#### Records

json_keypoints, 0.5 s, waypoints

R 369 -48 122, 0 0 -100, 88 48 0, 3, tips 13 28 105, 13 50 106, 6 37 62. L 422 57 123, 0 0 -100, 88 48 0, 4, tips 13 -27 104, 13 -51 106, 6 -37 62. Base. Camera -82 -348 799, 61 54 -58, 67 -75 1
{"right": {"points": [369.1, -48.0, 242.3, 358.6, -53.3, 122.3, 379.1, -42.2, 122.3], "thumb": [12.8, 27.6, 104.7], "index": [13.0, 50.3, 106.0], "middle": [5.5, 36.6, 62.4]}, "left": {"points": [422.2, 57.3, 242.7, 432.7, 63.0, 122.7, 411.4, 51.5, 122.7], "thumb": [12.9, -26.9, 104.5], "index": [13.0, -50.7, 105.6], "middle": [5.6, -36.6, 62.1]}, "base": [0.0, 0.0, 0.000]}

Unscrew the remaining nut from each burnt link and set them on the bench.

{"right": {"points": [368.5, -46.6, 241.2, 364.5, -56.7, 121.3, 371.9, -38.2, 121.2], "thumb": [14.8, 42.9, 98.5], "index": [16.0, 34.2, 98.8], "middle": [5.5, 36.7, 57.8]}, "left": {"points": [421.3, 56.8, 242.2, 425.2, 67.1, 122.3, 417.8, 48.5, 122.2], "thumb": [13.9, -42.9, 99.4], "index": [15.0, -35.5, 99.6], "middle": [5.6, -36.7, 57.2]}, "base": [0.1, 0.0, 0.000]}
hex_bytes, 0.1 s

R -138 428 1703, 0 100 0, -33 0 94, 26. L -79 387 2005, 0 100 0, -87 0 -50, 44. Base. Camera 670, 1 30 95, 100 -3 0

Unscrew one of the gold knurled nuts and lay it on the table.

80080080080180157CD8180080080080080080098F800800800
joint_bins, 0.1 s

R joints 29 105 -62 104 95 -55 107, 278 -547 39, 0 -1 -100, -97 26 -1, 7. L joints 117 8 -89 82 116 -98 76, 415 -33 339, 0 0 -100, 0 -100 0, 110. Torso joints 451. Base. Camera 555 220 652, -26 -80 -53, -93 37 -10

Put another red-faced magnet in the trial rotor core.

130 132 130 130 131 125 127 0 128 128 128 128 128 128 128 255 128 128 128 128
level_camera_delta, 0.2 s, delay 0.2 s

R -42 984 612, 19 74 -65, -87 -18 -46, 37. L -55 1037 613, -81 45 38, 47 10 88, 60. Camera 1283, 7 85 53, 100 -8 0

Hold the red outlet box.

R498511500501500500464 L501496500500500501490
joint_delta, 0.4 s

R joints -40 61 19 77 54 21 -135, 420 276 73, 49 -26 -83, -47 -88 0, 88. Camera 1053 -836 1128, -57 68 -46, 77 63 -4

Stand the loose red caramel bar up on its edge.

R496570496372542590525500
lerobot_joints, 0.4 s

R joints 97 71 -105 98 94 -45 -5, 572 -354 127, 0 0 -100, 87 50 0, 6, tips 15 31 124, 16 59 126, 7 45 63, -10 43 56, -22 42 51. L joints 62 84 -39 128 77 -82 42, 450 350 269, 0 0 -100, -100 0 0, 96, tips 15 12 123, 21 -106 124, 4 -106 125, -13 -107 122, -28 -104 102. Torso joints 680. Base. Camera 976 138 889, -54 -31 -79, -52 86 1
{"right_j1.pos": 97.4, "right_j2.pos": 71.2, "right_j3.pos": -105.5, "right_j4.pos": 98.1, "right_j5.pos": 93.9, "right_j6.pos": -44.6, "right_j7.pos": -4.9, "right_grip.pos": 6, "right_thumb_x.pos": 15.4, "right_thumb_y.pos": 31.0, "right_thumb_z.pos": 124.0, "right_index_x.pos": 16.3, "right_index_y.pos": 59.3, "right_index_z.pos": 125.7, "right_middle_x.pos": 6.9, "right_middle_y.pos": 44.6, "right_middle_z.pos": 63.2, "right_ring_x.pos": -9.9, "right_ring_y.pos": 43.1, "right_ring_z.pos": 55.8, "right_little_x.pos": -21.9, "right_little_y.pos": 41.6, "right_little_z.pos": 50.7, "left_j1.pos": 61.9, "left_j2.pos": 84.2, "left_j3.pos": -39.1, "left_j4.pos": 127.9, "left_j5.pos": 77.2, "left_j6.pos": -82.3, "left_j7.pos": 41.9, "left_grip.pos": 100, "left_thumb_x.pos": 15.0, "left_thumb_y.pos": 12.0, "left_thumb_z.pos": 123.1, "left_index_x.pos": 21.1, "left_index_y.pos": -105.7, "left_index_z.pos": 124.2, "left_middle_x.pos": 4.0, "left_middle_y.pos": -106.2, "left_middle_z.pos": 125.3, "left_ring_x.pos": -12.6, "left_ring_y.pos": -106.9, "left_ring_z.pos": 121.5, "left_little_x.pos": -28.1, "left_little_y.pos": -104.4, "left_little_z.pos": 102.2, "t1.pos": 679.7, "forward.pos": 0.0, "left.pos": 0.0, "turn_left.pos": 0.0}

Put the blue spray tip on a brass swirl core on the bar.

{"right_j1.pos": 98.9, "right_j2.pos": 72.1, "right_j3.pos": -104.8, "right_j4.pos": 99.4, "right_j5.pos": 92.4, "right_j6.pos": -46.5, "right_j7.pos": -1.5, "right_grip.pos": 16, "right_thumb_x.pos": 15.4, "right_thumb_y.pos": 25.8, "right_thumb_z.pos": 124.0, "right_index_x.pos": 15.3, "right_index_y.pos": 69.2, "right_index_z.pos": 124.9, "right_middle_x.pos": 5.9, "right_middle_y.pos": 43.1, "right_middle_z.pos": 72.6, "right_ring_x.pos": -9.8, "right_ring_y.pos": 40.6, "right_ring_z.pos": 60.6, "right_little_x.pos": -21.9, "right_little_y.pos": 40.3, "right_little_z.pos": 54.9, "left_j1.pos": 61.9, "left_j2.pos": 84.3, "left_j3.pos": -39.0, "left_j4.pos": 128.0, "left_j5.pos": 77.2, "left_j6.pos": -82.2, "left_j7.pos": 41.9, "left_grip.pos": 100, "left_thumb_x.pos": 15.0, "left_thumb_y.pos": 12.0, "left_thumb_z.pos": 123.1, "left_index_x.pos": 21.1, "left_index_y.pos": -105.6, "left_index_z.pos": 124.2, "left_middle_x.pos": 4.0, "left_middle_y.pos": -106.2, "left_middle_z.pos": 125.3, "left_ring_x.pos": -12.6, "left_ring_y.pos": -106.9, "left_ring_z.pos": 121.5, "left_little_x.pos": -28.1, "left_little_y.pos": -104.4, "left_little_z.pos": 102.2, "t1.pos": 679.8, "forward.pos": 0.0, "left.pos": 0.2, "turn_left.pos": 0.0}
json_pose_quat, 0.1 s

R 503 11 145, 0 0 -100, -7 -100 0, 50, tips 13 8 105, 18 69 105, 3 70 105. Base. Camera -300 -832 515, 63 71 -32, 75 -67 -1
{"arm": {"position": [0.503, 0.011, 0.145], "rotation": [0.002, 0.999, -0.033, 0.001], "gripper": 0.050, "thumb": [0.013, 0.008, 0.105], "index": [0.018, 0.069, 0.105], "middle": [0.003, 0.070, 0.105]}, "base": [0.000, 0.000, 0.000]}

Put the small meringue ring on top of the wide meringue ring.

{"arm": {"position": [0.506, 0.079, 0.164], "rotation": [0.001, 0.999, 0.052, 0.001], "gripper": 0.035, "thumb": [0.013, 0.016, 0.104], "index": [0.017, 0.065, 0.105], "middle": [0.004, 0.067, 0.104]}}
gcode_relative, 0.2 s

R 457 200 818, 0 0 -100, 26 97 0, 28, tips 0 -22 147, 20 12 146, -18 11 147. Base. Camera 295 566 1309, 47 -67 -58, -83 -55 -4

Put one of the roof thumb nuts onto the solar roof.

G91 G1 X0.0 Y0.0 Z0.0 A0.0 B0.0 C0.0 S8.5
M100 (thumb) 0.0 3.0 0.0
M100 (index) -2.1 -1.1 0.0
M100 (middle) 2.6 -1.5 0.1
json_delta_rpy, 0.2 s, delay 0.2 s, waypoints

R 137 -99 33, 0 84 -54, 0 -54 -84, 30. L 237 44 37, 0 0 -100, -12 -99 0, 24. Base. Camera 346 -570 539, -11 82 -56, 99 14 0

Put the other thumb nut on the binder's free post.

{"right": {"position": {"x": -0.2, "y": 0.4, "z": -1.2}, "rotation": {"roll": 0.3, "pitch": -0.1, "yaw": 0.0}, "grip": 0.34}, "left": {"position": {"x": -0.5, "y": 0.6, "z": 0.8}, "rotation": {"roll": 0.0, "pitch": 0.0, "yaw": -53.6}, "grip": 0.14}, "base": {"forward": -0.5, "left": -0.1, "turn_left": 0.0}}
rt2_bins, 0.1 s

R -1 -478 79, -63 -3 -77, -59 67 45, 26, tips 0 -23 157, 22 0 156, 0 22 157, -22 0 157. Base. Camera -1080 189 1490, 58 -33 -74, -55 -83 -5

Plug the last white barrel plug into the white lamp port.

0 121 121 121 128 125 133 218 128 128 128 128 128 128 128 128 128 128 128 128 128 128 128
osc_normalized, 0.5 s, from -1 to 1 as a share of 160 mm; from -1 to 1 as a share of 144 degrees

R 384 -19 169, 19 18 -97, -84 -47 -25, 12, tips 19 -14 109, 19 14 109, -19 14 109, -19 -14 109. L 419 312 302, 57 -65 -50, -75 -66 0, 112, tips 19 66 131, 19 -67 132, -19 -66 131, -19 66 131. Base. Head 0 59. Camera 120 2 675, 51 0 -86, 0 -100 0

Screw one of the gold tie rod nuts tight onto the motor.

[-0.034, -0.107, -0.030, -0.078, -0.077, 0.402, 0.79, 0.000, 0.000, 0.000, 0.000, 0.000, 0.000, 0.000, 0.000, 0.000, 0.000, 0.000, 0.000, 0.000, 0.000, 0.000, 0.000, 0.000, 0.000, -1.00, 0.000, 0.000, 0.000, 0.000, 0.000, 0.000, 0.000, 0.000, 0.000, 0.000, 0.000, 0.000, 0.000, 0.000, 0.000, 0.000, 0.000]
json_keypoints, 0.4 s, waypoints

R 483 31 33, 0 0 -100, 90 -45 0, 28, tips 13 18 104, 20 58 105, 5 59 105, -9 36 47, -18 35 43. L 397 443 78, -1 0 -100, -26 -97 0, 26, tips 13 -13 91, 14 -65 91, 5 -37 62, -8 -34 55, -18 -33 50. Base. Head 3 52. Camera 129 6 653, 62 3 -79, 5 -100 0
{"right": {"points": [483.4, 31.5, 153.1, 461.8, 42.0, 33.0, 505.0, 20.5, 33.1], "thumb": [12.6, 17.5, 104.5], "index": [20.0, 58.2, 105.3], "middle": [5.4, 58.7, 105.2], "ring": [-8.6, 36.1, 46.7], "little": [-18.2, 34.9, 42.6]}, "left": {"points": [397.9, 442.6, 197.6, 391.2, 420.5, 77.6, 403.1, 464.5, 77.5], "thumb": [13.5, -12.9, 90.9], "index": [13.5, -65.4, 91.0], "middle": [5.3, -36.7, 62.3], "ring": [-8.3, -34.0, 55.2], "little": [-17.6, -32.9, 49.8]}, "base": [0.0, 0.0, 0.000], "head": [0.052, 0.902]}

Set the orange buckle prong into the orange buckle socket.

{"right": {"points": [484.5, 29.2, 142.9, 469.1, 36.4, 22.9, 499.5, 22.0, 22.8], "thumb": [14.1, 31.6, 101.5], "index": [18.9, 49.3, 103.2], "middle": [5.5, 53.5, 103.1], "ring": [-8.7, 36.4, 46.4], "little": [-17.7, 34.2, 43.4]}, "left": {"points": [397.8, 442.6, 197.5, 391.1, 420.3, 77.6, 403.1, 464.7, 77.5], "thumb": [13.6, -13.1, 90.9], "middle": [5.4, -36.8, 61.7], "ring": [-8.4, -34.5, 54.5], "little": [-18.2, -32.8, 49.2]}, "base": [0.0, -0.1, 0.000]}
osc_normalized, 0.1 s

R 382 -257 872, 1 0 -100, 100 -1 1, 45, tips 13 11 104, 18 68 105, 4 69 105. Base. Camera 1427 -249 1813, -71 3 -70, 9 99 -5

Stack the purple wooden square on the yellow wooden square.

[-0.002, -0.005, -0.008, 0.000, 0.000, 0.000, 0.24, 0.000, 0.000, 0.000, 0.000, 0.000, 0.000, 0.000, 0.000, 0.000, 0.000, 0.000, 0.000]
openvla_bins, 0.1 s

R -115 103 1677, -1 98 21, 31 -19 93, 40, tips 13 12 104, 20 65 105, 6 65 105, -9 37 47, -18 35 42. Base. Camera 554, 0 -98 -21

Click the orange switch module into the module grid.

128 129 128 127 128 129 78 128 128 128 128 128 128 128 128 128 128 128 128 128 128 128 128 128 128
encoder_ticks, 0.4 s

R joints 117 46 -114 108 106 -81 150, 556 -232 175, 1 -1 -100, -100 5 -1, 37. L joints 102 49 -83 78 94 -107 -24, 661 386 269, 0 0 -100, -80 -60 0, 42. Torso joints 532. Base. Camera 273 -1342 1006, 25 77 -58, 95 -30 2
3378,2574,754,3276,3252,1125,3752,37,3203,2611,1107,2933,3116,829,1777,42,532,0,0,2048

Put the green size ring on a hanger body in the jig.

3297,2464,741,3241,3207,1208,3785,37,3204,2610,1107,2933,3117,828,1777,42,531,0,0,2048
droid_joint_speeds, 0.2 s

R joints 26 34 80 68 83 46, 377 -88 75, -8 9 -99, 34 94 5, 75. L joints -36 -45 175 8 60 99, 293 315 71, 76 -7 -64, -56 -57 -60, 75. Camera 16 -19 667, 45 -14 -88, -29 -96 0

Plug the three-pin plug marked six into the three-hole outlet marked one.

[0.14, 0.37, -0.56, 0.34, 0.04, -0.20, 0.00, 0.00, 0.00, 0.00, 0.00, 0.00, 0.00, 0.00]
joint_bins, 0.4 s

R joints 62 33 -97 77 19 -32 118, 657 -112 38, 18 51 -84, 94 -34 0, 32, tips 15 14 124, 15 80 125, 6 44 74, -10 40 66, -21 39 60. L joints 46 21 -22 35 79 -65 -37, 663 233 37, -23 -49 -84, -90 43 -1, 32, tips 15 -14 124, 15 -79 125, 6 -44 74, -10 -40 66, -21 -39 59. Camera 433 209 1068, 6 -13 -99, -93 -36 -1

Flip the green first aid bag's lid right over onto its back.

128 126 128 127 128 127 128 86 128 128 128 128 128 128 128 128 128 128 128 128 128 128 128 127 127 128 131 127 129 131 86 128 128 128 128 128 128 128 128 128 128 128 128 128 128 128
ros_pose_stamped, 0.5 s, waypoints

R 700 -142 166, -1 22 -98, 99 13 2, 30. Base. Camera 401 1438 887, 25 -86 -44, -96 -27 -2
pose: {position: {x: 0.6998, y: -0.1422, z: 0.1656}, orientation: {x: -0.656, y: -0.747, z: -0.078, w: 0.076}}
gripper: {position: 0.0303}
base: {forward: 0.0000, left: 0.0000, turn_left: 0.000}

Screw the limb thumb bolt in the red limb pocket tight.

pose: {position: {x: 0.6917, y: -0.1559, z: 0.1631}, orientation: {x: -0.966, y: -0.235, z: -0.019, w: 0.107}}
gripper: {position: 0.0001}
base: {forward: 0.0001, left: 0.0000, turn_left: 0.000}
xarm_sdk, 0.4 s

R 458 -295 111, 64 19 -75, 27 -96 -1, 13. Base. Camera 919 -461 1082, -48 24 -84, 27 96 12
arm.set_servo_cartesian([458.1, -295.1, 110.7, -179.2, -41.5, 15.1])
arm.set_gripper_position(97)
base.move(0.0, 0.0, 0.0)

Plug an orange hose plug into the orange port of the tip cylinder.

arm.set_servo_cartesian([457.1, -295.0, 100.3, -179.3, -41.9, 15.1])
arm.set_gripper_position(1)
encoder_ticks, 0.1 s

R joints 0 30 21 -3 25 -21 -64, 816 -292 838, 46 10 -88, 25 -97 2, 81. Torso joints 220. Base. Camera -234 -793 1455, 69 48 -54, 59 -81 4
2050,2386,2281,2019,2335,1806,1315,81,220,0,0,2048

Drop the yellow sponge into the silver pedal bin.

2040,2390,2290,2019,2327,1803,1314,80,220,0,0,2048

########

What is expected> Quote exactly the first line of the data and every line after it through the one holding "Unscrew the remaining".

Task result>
json_keypoints, 0.5 s, waypoints

R 369 -48 122, 0 0 -100, 88 48 0, 3, tips 13 28 105, 13 50 106, 6 37 62. L 422 57 123, 0 0 -100, 88 48 0, 4, tips 13 -27 104, 13 -51 106, 6 -37 62. Base. Camera -82 -348 799, 61 54 -58, 67 -75 1
{"right": {"points": [369.1, -48.0, 242.3, 358.6, -53.3, 122.3, 379.1, -42.2, 122.3], "thumb": [12.8, 27.6, 104.7], "index": [13.0, 50.3, 106.0], "middle": [5.5, 36.6, 62.4]}, "left": {"points": [422.2, 57.3, 242.7, 432.7, 63.0, 122.7, 411.4, 51.5, 122.7], "thumb": [12.9, -26.9, 104.5], "index": [13.0, -50.7, 105.6], "middle": [5.6, -36.6, 62.1]}, "base": [0.0, 0.0, 0.000]}

Unscrew the remaining nut from each burnt link and set them on the bench.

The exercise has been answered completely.